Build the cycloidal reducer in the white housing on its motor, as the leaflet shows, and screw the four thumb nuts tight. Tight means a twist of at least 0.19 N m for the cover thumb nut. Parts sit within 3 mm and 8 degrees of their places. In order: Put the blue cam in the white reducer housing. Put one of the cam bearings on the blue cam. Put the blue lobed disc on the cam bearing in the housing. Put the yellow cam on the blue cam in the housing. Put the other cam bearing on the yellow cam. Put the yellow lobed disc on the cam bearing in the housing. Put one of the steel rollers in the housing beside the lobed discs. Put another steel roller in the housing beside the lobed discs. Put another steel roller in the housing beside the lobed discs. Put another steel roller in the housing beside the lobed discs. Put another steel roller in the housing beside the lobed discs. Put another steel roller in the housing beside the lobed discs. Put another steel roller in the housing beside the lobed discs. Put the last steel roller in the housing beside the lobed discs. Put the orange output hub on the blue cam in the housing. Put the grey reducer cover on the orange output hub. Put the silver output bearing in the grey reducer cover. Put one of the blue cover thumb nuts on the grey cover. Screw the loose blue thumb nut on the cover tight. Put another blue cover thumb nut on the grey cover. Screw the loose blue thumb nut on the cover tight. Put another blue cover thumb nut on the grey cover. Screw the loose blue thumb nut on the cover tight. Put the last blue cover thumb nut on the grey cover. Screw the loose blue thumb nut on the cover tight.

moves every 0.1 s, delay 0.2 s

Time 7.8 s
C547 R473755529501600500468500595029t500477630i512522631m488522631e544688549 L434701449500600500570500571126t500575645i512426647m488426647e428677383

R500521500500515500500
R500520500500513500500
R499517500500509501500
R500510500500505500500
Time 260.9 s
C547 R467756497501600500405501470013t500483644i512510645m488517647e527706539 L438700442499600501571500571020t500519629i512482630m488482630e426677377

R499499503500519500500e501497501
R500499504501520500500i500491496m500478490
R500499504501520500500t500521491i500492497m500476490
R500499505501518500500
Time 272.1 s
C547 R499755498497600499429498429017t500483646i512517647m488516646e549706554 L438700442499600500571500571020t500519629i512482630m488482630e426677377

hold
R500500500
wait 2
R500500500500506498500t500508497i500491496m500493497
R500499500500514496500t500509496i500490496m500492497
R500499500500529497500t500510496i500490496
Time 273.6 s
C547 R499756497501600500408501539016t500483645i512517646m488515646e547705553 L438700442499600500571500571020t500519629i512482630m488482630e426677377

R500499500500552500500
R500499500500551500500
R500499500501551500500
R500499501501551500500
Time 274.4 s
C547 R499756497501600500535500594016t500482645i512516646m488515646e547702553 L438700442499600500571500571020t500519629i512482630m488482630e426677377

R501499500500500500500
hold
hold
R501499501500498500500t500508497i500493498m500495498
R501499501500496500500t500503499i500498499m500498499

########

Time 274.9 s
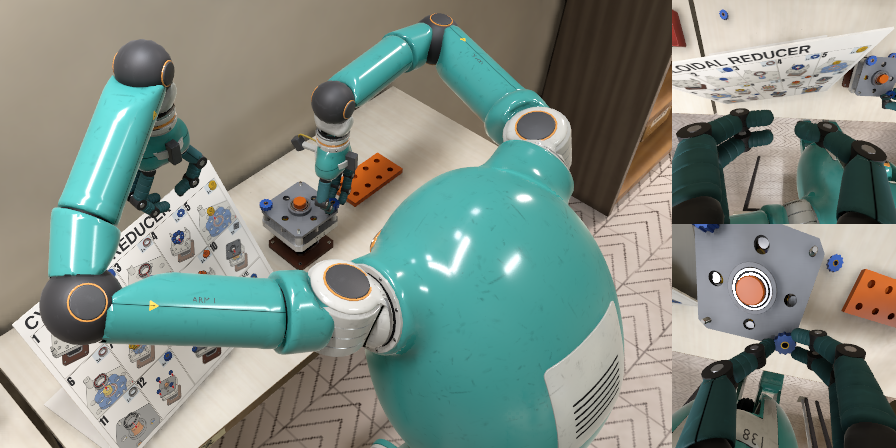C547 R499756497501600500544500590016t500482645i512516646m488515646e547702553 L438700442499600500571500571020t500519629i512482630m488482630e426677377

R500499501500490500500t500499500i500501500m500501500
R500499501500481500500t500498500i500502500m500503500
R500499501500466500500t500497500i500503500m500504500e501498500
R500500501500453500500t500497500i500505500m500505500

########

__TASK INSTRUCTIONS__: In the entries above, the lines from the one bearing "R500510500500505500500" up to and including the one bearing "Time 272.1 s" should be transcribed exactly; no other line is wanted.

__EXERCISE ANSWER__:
R500510500500505500500
Time 260.9 s
C547 R467756497501600500405501470013t500483644i512510645m488517647e527706539 L438700442499600501571500571020t500519629i512482630m488482630e426677377

R499499503500519500500e501497501
R500499504501520500500i500491496m500478490
R500499504501520500500t500521491i500492497m500476490
R500499505501518500500
Time 272.1 s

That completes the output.